A newly-striped bike lane has appeared on Chapel Street for cyclists to use as they seek to dodge downtown car traffic — and, a few blocks to the west in the Dwight neighborhood … could it be? … the long-delayed Edgewood Cycletrack has finally begun construction (!).
The new downtown bike lane is on the north side of Chapel Street, heading west from Temple Street to College Street.
This reporter took an inaugural ride of the newly-striped, unprotected bike lane with Downtown Alder Eli Sabin.
“I bike around downtown a lot,” said the current Ward 1, aspiring Ward 7 alder.
“We’ve had dozens of pedestrians and cyclists killed in the city” in recent years, Sabin said. “We need to make sure we do everything we can to make getting around the city as safe as possible. Biking is an affordable and active way to get around the city.”
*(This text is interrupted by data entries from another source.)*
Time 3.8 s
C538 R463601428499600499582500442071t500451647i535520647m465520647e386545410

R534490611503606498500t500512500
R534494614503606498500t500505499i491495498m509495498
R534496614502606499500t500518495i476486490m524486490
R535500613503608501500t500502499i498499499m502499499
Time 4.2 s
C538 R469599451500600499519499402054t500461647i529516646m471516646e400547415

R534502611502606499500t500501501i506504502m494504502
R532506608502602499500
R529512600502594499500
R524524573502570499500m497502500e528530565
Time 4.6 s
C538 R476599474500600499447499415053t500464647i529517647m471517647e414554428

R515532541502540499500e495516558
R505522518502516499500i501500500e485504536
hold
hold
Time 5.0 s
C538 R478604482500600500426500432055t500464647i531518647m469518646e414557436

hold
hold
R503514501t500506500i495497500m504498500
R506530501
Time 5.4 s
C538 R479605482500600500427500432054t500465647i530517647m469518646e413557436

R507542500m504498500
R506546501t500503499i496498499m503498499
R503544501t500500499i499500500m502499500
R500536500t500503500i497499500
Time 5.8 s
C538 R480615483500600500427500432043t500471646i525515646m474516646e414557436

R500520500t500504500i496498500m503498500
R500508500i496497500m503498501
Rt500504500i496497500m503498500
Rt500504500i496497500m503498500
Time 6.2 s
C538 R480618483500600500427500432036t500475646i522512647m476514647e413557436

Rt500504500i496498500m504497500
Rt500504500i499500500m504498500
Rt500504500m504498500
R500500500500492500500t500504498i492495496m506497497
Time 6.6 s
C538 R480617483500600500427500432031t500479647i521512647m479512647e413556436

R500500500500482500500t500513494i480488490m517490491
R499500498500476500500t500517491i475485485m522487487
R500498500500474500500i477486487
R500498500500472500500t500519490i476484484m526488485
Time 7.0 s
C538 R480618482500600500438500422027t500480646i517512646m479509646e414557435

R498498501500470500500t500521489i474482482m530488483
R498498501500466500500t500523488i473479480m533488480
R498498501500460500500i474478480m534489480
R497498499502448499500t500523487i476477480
This lane is a small thing, he said. But it’s a step — or a wheel, or a pedal — in the right direction.
City Transportation, Traffic & Parking (TTP) Director Doug Hausladen said that the new Chapel Street bike lane was approved at a recent city Traffic Authority meeting and was laid out and installed by his department last week.
Up next, he said, is an already-approved contraflow bike lane on Wall Street between College and Orange. He said his department is also working with the city engineering and public works departments and with the city’s Resource Allocation Committee to extend the current, protected Crescent Street cycletrack to Southern Connecticut State University.
Sabin added that he’s also working with Dixwell Alder Jeanette Morrison on a new bike lane on York Street that would stretch across both of their wards.
Edgewood Cycletrack Breaks Ground
Meanwhile, a half-mile to the west, construction has begun on the long-delayed, and highly-anticipated, Edgewood Avenue cycletrack.
That’s the planned new 2.1‑mile protected bicycle path that will stretch from Forest Road in Westville to Park Street in Dwight.
City staff have been promoting the cycletrack since March 2016, when they first presented the idea at a Westville neighborhood meeting. After several more community meetings, the city earned City Plan Commission approval for the project in June 2017. That was followed by a final sign off from the city’s traffic commissioners in August 2017. The project then hit delay after delay, largely related to what city officials described as planning out and finding contractors for complicated signal work.
Nearly four years later, city-hired contractor Lior Excavating is now busy at work digging up the sidewalk at the northeast corner of Edgewood Avenue and Dwight Street.
Lior contstruction workers Dajohn Stevenson and John Ramirez (pictured) said they’re installing all new sidewalks, a new granite curbs, two new ADA-accessible ramps, and new cross signals.
The project itself will stretch across 11 different intersections on the west side of town, and will see the addition of new sidewalks, reconfigured intersections, and new bicycle-only traffic signals.
This will be more than just a protected two-way track for bicycles, City Engineer Giovanni Zinn said. “It’s pedestrian improvements, signal improvements, new walk signals, changing the geometry on a weird intersection.”
He said that the cycletrack will be built from east to west.